Wear was determined by the gravimetric weight-loss method described in ASTM Standard F1714. Specimens were evaluated before testing, every 500,000 cycles for 1 million cycles, and every 1 million cycles thereafter. Individual components were weighed on a Sartorius ME235S analytical balance (Sartorius AG, Goettingen, Germany) with a resolution of 0.01 mg. The cumulative weight loss and wear rate were reported for each specimen at each interval after correcting for fluid absorption in the load soak controls (n = 2). At each of the test intervals, the lubricant was exchanged to enable wear particle analysis.
The Simulation
All five devices completed 10 million cycles of simulated activity without functional failure and with minimal debris generation. The ultra-high molecular weight polyethylene convex (caudal) articular surface of the specimens presented with considerable areas of polishing while the cobalt-chromium-molybdenum concave (cephalic) articular surface presented with a few long and isolated scratches that were 3 to 5 mm in length (Fig. 4). The mean volumetric wear rates were 9.5 mm3 per million cycles and 0.2 mm3 per million cycles for the ultra-high molecular weight polyethylene convex (caudal) and cobalt-chromium-molybdenum concave (cephalic) components, respectively (Figs. 5 and 6). Furthermore, surface evaluation of the ultra-high molecular weight polyethylene convex (caudal) components demonstrated that the articulations remained spherical, with only a slight flattening detected in most specimens.

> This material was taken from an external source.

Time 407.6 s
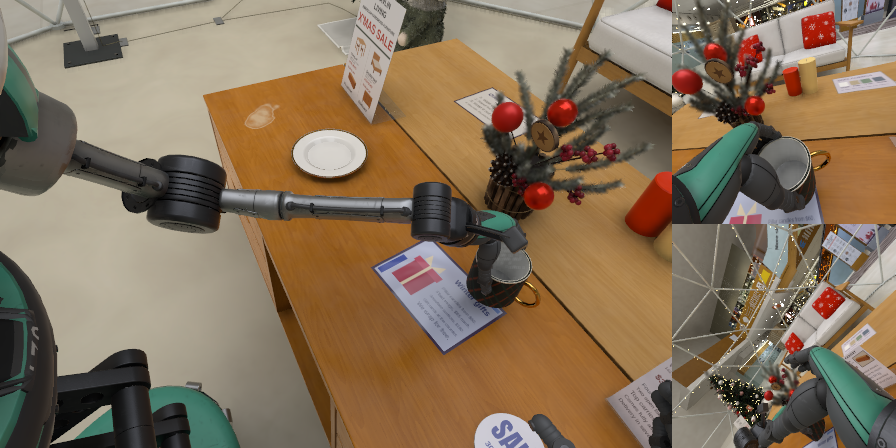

The Retrieved Clinical Specimens
The majority of the ultra-high molecular weight polyethylene convex (caudal) components demonstrated wear, defined as areas in which an absence of machine marks was evident (Fig. 7). Severe gouging marks associated with explantation were observed on several components and were confined to the anterior region. Fracture did not occur in any of the specimens, and third-body particulate was found embedded in five of the twenty-five retrievals. Separation of the ultra-high molecular weight polyethylene from the metal backing in one of the twenty-five specimens and damage to the locking mechanism in one of the twenty-five specimens were noted; however, whether these occurred in vivo or during removal cannot be clearly determined.
The PCM cervical disc replacement demonstrated a lower volumetric wear rate per million cycles than that reported for contemporary hip and knee arthroplasty designs in the simulator study. The components exhibited functional durability that would suggest success in long-term in vivo use. Similar wear patterns, particular to the removal of machine marks on the ultra-high molecular weight polyethylene convex (caudal) component, were noted in the majority of retrievals. Several damage modes were observed on the retrieved components that were not captured in the simulator study. Future studies are needed to correlate individual surgical factors, with the goal being to identify the cause of these wear changes.
These laboratory simulator evaluations assist us in understanding how material wear characteristics affect the anticipated performance of cervical and lumbar spinal disc replacements. These evaluations should be required in all future designs (both articulating and elastomeric) to ensure their functional and mechanical integrity.